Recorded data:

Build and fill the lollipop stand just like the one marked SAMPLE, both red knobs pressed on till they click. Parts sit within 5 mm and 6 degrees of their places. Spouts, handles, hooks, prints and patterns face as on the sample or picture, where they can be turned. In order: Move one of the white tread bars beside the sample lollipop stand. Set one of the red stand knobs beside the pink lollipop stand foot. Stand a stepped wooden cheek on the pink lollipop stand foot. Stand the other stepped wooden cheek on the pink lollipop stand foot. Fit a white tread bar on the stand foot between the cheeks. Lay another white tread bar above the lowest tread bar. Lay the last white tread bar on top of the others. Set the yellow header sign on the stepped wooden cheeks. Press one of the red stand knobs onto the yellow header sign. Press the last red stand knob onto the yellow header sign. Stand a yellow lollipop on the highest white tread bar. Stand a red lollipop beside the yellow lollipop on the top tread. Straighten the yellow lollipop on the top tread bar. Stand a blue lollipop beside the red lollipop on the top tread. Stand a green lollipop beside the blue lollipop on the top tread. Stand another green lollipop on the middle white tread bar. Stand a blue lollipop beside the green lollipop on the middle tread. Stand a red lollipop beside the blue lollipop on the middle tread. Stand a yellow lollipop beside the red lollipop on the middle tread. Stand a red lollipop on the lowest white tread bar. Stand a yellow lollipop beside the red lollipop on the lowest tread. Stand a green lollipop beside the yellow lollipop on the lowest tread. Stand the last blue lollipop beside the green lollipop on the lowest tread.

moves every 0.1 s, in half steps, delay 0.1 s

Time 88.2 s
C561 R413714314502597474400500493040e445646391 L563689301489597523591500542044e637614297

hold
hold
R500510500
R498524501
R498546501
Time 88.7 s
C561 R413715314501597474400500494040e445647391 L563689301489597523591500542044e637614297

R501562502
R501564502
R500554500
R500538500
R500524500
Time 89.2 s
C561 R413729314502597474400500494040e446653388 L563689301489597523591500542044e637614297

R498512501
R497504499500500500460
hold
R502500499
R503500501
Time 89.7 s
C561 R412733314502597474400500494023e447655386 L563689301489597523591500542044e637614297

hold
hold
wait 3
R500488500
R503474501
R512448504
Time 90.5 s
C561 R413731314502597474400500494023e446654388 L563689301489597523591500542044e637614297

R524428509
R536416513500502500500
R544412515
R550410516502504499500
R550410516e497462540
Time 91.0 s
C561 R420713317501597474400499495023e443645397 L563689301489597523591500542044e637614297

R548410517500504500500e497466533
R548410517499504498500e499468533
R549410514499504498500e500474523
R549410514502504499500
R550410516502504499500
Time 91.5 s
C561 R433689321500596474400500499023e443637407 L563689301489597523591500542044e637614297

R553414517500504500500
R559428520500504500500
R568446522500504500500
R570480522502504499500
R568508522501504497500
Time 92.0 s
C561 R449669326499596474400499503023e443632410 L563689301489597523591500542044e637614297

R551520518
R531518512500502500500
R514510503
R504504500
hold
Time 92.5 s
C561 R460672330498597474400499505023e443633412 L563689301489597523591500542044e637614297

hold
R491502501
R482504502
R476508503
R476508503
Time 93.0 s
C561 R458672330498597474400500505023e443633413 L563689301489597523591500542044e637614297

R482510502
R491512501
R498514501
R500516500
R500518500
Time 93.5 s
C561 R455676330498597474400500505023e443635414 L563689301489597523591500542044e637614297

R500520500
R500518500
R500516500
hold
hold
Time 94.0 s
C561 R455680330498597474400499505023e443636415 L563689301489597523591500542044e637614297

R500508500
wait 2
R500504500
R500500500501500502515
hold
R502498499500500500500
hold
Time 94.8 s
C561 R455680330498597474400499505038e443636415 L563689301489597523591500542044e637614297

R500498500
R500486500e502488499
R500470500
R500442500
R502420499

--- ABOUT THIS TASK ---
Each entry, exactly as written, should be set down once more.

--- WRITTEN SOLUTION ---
Build and fill the lollipop stand just like the one marked SAMPLE, both red knobs pressed on till they click. Parts sit within 5 mm and 6 degrees of their places. Spouts, handles, hooks, prints and patterns face as on the sample or picture, where they can be turned. In order: Move one of the white tread bars beside the sample lollipop stand. Set one of the red stand knobs beside the pink lollipop stand foot. Stand a stepped wooden cheek on the pink lollipop stand foot. Stand the other stepped wooden cheek on the pink lollipop stand foot. Fit a white tread bar on the stand foot between the cheeks. Lay another white tread bar above the lowest tread bar. Lay the last white tread bar on top of the others. Set the yellow header sign on the stepped wooden cheeks. Press one of the red stand knobs onto the yellow header sign. Press the last red stand knob onto the yellow header sign. Stand a yellow lollipop on the highest white tread bar. Stand a red lollipop beside the yellow lollipop on the top tread. Straighten the yellow lollipop on the top tread bar. Stand a blue lollipop beside the red lollipop on the top tread. Stand a green lollipop beside the blue lollipop on the top tread. Stand another green lollipop on the middle white tread bar. Stand a blue lollipop beside the green lollipop on the middle tread. Stand a red lollipop beside the blue lollipop on the middle tread. Stand a yellow lollipop beside the red lollipop on the middle tread. Stand a red lollipop on the lowest white tread bar. Stand a yellow lollipop beside the red lollipop on the lowest tread. Stand a green lollipop beside the yellow lollipop on the lowest tread. Stand the last blue lollipop beside the green lollipop on the lowest tread.

moves every 0.1 s, in half steps, delay 0.1 s

Time 88.2 s
C561 R413714314502597474400500493040e445646391 L563689301489597523591500542044e637614297

hold
hold
R500510500
R498524501
R498546501
Time 88.7 s
C561 R413715314501597474400500494040e445647391 L563689301489597523591500542044e637614297

R501562502
R501564502
R500554500
R500538500
R500524500
Time 89.2 s
C561 R413729314502597474400500494040e446653388 L563689301489597523591500542044e637614297

R498512501
R497504499500500500460
hold
R502500499
R503500501
Time 89.7 s
C561 R412733314502597474400500494023e447655386 L563689301489597523591500542044e637614297

hold
hold
wait 3
R500488500
R503474501
R512448504
Time 90.5 s
C561 R413731314502597474400500494023e446654388 L563689301489597523591500542044e637614297

R524428509
R536416513500502500500
R544412515
R550410516502504499500
R550410516e497462540
Time 91.0 s
C561 R420713317501597474400499495023e443645397 L563689301489597523591500542044e637614297

R548410517500504500500e497466533
R548410517499504498500e499468533
R549410514499504498500e500474523
R549410514502504499500
R550410516502504499500
Time 91.5 s
C561 R433689321500596474400500499023e443637407 L563689301489597523591500542044e637614297

R553414517500504500500
R559428520500504500500
R568446522500504500500
R570480522502504499500
R568508522501504497500
Time 92.0 s
C561 R449669326499596474400499503023e443632410 L563689301489597523591500542044e637614297

R551520518
R531518512500502500500
R514510503
R504504500
hold
Time 92.5 s
C561 R460672330498597474400499505023e443633412 L563689301489597523591500542044e637614297

hold
R491502501
R482504502
R476508503
R476508503
Time 93.0 s
C561 R458672330498597474400500505023e443633413 L563689301489597523591500542044e637614297

R482510502
R491512501
R498514501
R500516500
R500518500
Time 93.5 s
C561 R455676330498597474400500505023e443635414 L563689301489597523591500542044e637614297

R500520500
R500518500
R500516500
hold
hold
Time 94.0 s
C561 R455680330498597474400499505023e443636415 L563689301489597523591500542044e637614297

R500508500
wait 2
R500504500
R500500500501500502515
hold
R502498499500500500500
hold
Time 94.8 s
C561 R455680330498597474400499505038e443636415 L563689301489597523591500542044e637614297

R500498500
R500486500e502488499
R500470500
R500442500
R502420499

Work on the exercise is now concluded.